Шрифт:
Интервал:
Закладка:
До сих пор Руженка чистила ковер на одном месте, под роялем, говорила громко, взволнованно, с придыханием, и труба от пылесоса дрожала в ее руке так страшно, что могла вот-вот выскочить. Потом она опомнилась. Подъехала с пылесосом под зеркало к телефону и снова остановилась. Потому что история еще не кончилась.
— С той поры, — продолжала она, — пани Кратинова вся черная, волосы у нее белые как молоко, а лицо бледное и худое, хотя тот, кто на нее хорошенько посмотрит, увидит следы ее былой красоты…
Это было невероятно. Невероятно, хотя мне казалось, все запутанно. А раз запутанно, то я сначала совсем ничего не понял… А потом я стал подозревать, что Руженка чего-то сама напутала, и сказал ей об этом. Не ошиблась ли она или не спутала… Что я вообще не понимаю… И тут она дернула пылесос, бросила трубу и страшно обиделась. Сказала, что до самой смерти мне ничего рассказывать не будет, что все было так, как она рассказывала, и что я вообще ничего не понимаю… Этим она страшно обидела меня, и мы в этот вечер перестали разговаривать. Она схватила пылесос, бросила его в кладовку и ушла в кухню. Два следующих вечера она даже не глядела на пылесос, на третий вечер все же вытащила и стала возить по передней возле часов, но при этом не говорила ни слова. Может, потому, что были дома отец и мать и было это через девять дней после того случая в парке… На следующий вечер после ужина отец все же ушел, ушла куда-то и мама, и тут Руженка вдруг подобрела.
— Мать ушла к жене генерала, — неожиданно сказала она в кухне. — Жена генерала звонила, опять умирает…
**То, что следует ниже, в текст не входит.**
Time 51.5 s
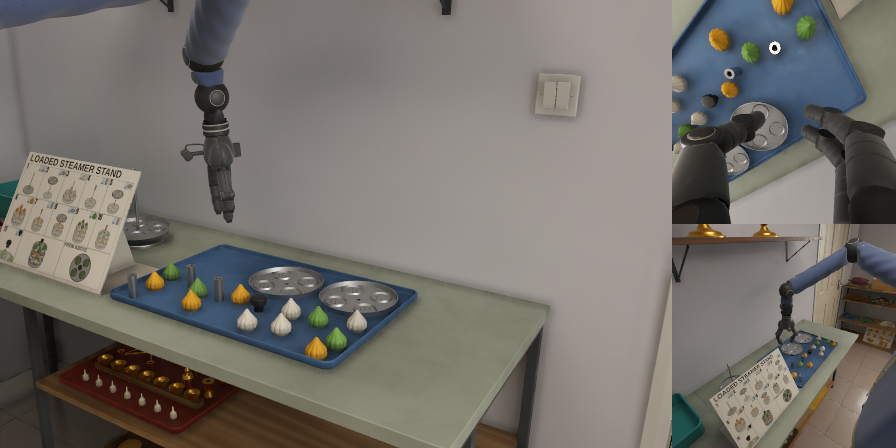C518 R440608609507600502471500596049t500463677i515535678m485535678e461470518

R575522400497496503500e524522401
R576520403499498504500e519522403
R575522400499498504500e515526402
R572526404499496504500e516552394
Жена генерала была часто больна, но редко звала мать. Звала ее, как правило, только тогда, когда ей казалось, что она умирает. И это происходило не чаще, чем два раза в месяц. Как только мать произносила, что идет к жене генерала, которая умирает, Руженка всегда оживлялась и летела доставать матери траурное платье. А мать ее всегда удерживала и надевала другое, умеренно темное. А теперь, когда мать ушла и отца не было дома, Руженка подобрела и провозгласила, что с той пани Кратиновой было точно так, как она рассказывала, и что она но ошиблась.
— Не дура же я, в самом деле, — заявила она. — И рассказывать умею не хуже Грона. Если хочешь знать об этом был фильм, я видела его с Коцоурковой. Пани Кратинова с той поры несчастна…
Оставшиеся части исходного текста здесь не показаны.